Geometric Methods in Complex Analysis

复杂分析中的几何方法

• 批准号: RGPIN-2020-04432
• 负责人: Shafikov, Rasul
• 金额: $ 1.53万
• 依托单位: University of Western Ontario
• 依托单位国家: 加拿大
• 项目类别: Discovery Grants Program - Individual
• 财政年份: 2022
• 资助国家: 加拿大
• 起止时间: 2022-01-01 至 2023-12-31
• 项目状态: 已结题
• 来源: https://www.nserc-crsng.gc.ca/ase-oro/Details-Detailles_eng.asp?id=758577
• 关键词: Geometric; Methods; Complex; Analysis

The proposal deals with geometric methods in complex analysis -- the study of functions of complex variables. Development of this field is one of the great contributions of modern mathematics. In fact, many different directions of research in modern mathematics stem from problems in complex analysis.
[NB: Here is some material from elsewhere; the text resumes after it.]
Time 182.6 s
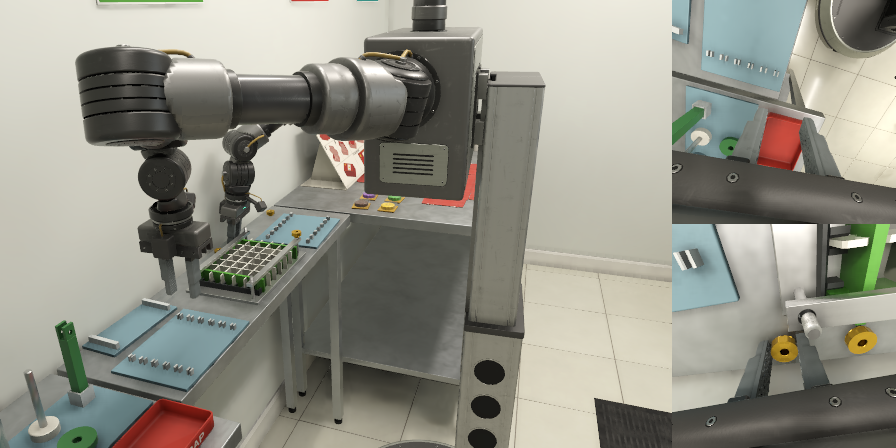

Conversely, to study complex analysis one needs many tools from other areas - such as differential equations, topology, functional analysis, etc. In addition, complex analysis has numerous applications to other sciences. It is this inherent interconnection with other branches of mathematics, physics, and computer science that has made complex analysis one of the leading research areas in mathematics for many decades. More specifically, the proposed research is concerned with the study of the properties of real submanifolds in complex Euclidean spaces, or, more generally, complex manifolds. Their significance comes from the fact that such manifolds are models for many objects and processes that appear in applications in other areas of mathematics, such as symplectic topology and contact geometry, but also in other sciences such as theoretical physics and electrical engineering. For example, approximation of smooth complex-valued functions by simple computable functions, such as polynomials, can be understood through the study of various convexity problems of their graphs - natural example of real submanifolds. On the other hand, real submanifolds often capture valuable geometric properties of the ambient manifolds, and thus they can play an important role in understanding the geometry and topology of complex spaces. The proposal consists of several concrete problems that lie at the heart of this topic. The author has published a number of papers dedicated to the subject. The new directions for further research outlined in the proposal are based on the original ideas and innovative techniques that the author has developed in these papers. In general terms, successful realization of the proposal will lead to new insights and will play a role in the future development of the subject.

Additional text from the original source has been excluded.